Новое задание не стало для Глеба неожиданностью. Он уже много лет не ездил в метро и не разрешал делать это жене, но жили они, тем не менее, в Москве, да еще, в придачу ко всему, никак не могли избавиться от скверной привычки время от времени включать телевизор и выходить в глобальную информационную сеть.

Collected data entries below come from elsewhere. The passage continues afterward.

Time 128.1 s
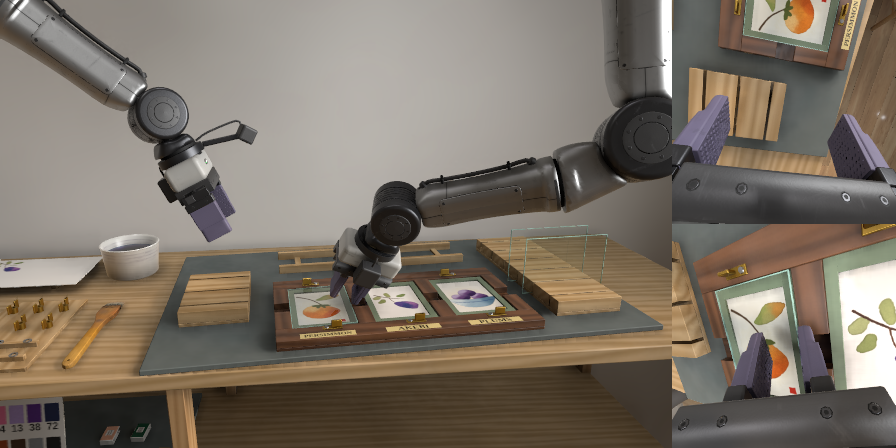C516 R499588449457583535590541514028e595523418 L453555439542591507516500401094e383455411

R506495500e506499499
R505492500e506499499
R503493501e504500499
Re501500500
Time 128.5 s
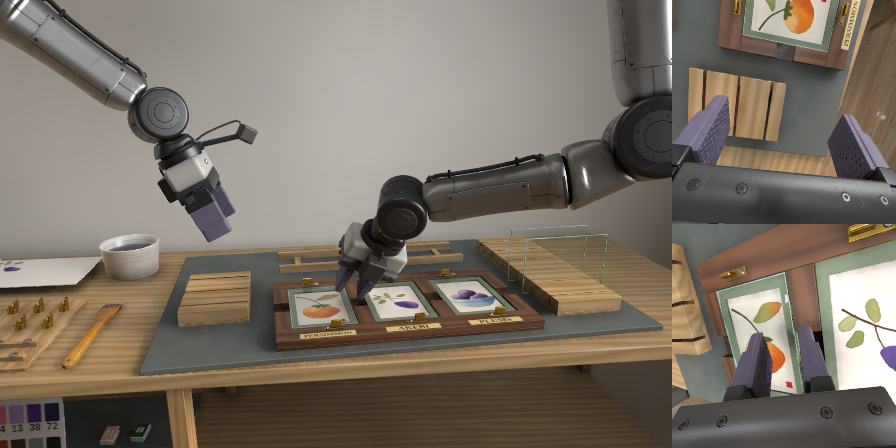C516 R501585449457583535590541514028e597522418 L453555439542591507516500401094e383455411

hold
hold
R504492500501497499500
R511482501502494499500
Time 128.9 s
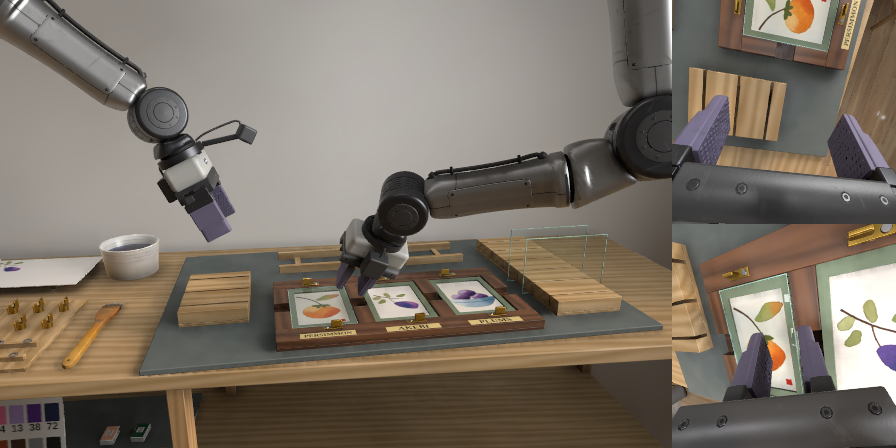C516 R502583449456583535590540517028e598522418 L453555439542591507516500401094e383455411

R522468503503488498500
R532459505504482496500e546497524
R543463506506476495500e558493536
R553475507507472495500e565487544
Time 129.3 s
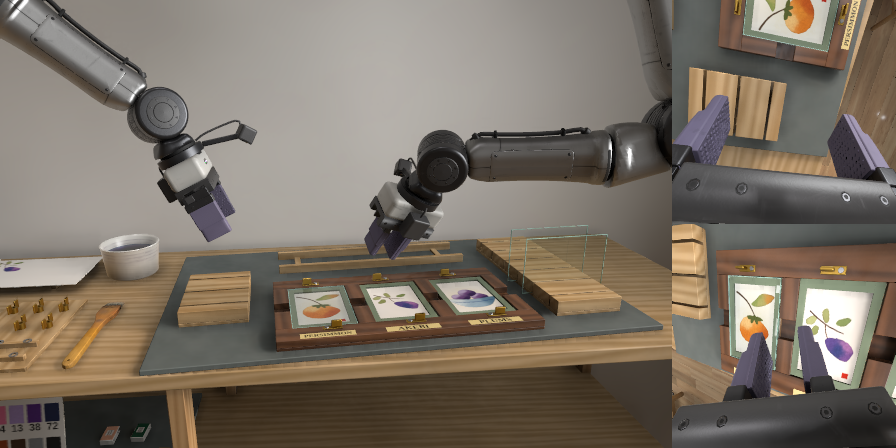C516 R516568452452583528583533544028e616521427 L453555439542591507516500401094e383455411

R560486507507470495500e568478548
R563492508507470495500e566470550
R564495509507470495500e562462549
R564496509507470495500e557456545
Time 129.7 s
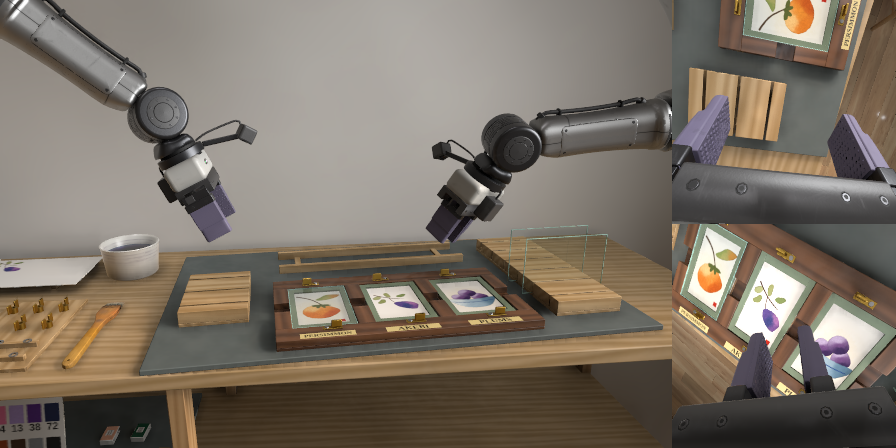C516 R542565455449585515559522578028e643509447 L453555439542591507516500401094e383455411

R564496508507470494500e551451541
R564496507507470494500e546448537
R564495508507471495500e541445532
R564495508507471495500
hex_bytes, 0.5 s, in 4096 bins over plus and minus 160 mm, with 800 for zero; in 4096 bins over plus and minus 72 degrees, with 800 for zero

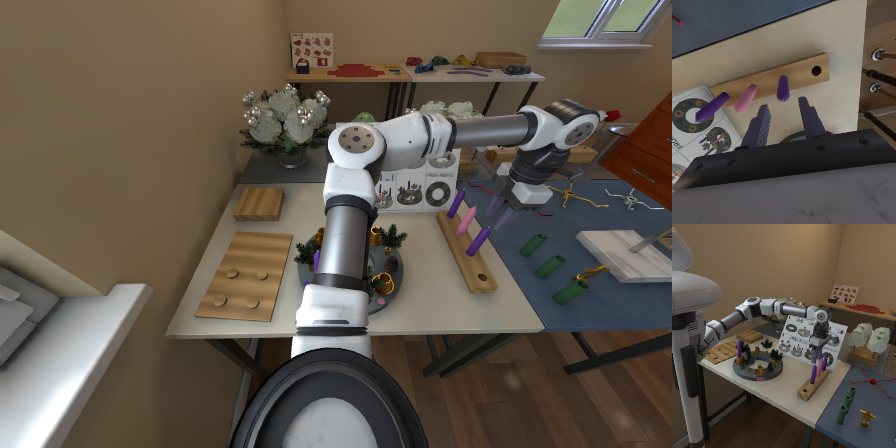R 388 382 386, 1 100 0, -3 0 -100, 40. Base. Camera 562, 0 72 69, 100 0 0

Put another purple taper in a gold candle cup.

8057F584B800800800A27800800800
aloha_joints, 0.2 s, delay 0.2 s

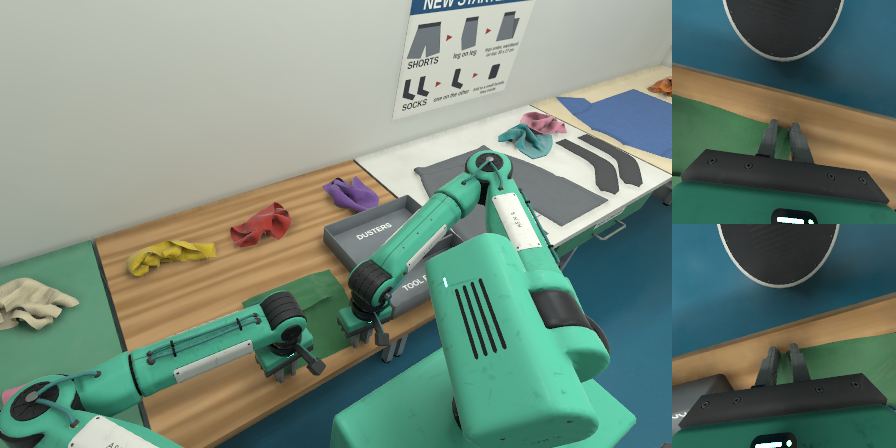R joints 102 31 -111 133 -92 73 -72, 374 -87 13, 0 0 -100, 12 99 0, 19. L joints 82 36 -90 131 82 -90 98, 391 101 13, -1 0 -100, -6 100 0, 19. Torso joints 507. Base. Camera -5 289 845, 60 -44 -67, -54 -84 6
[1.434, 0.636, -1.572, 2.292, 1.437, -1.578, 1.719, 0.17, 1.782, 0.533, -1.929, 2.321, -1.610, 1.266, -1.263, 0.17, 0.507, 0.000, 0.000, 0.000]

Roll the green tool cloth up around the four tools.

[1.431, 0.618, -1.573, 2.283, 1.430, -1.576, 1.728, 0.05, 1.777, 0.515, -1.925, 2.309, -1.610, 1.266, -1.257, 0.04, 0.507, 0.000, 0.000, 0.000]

Двадцать девятого марта Ирина вернулась домой бледная и взбудораженная; Глеб, который был уже полностью в курсе последних событий, постарался, как мог, ее успокоить, но, честно говоря, не очень-то преуспел, поскольку ситуация отнюдь не располагала к благодушию. Взрывы в метро унесли сорок жизней; бомбы пронесли на станции и привели в действие женщины-смертницы, и именно это Ирине было сложнее всего понять. «Как же надо ненавидеть, чтобы отважиться на такое! – безжалостно ероша и терзая прическу, риторически восклицала она. – Как надо ненавидеть! И кого – нас! Тебя, меня… Что мы им сделали?» – «Гм», – не удержавшись, сказал тогда Глеб, имея в виду, разумеется, себя, и только себя. «Хорошо, – правильно поняв это неопределенное междометие, поправилась Ирина, – что им сделала я? Или любая другая женщина из тех, что там погибли?» – «Любая из них могла родить или уже родила солдата, – ответил Глеб, – который мог впоследствии убить, а может быть, уже убил мужа, отца, брата, свата или просто земляка любой отдельно взятой шахидки. Отомстить солдату трудно – она не знает его в лицо, он с автоматом, за броней, и притом не один… А месть – дело святое. В общем, Восток – дело тонкое…» – «Ты мне еще Киплинга процитируй, – с горечью предложила Ирина. – Запад есть Запад, Восток есть Восток…»
В этом споре, как и в подавляющем большинстве подобных споров, никакая истина не родилась. И это было закономерно, поскольку спорили они на сугубо обывательском, кухонном уровне. Ирине не хватало информации, а Глеб намеренно умалчивал о том, что знал. Его вполне устраивал такой уровень обмена мнениями: это позволяло Ирине выговориться, а ему – отдохнуть от собственных мрачных размышлений на данную тему.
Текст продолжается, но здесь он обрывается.